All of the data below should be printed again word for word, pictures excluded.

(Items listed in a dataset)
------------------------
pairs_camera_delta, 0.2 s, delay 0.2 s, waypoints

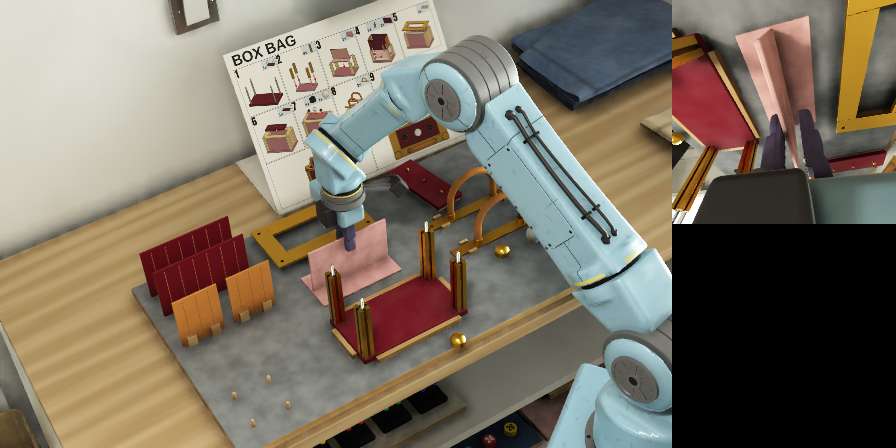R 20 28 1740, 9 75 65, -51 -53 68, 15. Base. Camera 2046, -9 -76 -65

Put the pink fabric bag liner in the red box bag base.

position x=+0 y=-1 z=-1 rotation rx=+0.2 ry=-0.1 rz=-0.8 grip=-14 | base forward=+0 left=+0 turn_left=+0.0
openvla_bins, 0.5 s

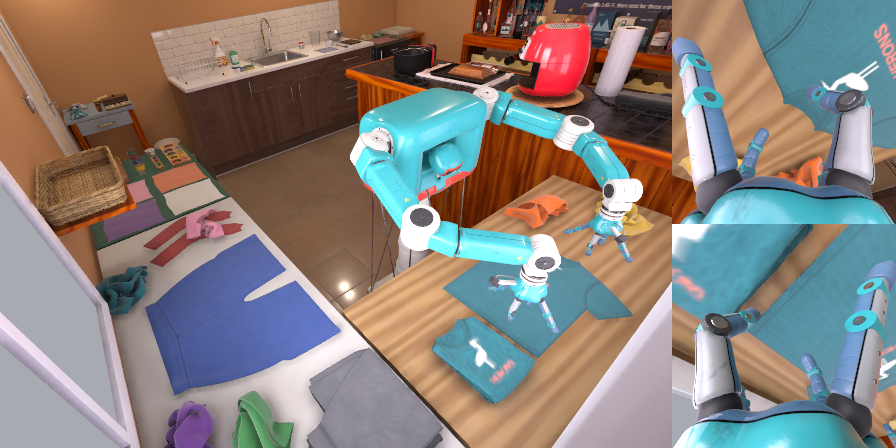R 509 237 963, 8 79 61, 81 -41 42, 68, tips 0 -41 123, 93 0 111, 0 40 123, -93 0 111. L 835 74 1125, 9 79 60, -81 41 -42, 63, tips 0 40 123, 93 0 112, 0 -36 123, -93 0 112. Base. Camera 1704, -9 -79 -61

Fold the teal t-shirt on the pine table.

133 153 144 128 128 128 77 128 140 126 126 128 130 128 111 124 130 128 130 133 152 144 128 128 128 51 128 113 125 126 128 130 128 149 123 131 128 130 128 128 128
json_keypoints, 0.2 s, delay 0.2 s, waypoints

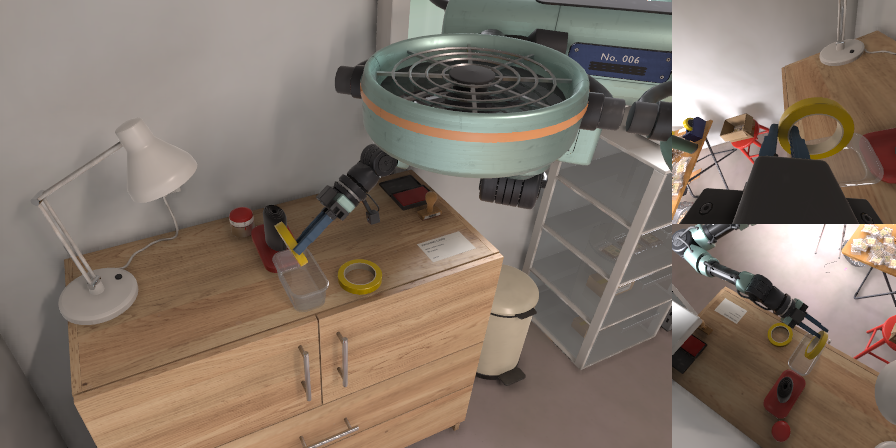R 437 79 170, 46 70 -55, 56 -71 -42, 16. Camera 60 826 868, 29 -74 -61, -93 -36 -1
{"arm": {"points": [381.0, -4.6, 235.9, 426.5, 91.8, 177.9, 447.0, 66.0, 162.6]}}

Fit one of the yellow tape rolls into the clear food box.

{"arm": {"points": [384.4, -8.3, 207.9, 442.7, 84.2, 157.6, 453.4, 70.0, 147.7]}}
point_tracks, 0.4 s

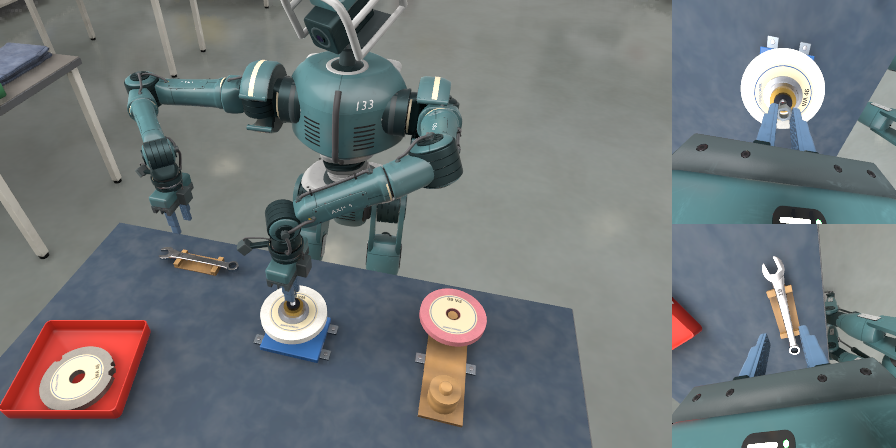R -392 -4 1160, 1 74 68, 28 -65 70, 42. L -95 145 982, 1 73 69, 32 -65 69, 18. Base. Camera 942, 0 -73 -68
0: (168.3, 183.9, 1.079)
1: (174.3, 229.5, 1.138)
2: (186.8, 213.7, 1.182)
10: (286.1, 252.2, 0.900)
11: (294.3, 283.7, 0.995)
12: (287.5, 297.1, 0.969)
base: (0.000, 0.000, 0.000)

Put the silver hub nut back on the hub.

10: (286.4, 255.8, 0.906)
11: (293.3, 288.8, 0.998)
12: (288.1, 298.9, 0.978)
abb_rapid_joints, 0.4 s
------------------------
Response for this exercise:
pairs_camera_delta, 0.2 s, delay 0.2 s, waypoints

R 20 28 1740, 9 75 65, -51 -53 68, 15. Base. Camera 2046, -9 -76 -65

Put the pink fabric bag liner in the red box bag base.

position x=+0 y=-1 z=-1 rotation rx=+0.2 ry=-0.1 rz=-0.8 grip=-14 | base forward=+0 left=+0 turn_left=+0.0
openvla_bins, 0.5 s

R 509 237 963, 8 79 61, 81 -41 42, 68, tips 0 -41 123, 93 0 111, 0 40 123, -93 0 111. L 835 74 1125, 9 79 60, -81 41 -42, 63, tips 0 40 123, 93 0 112, 0 -36 123, -93 0 112. Base. Camera 1704, -9 -79 -61

Fold the teal t-shirt on the pine table.

133 153 144 128 128 128 77 128 140 126 126 128 130 128 111 124 130 128 130 133 152 144 128 128 128 51 128 113 125 126 128 130 128 149 123 131 128 130 128 128 128
json_keypoints, 0.2 s, delay 0.2 s, waypoints

R 437 79 170, 46 70 -55, 56 -71 -42, 16. Camera 60 826 868, 29 -74 -61, -93 -36 -1
{"arm": {"points": [381.0, -4.6, 235.9, 426.5, 91.8, 177.9, 447.0, 66.0, 162.6]}}

Fit one of the yellow tape rolls into the clear food box.

{"arm": {"points": [384.4, -8.3, 207.9, 442.7, 84.2, 157.6, 453.4, 70.0, 147.7]}}
point_tracks, 0.4 s

R -392 -4 1160, 1 74 68, 28 -65 70, 42. L -95 145 982, 1 73 69, 32 -65 69, 18. Base. Camera 942, 0 -73 -68
0: (168.3, 183.9, 1.079)
1: (174.3, 229.5, 1.138)
2: (186.8, 213.7, 1.182)
10: (286.1, 252.2, 0.900)
11: (294.3, 283.7, 0.995)
12: (287.5, 297.1, 0.969)
base: (0.000, 0.000, 0.000)

Put the silver hub nut back on the hub.

10: (286.4, 255.8, 0.906)
11: (293.3, 288.8, 0.998)
12: (288.1, 298.9, 0.978)
abb_rapid_joints, 0.4 s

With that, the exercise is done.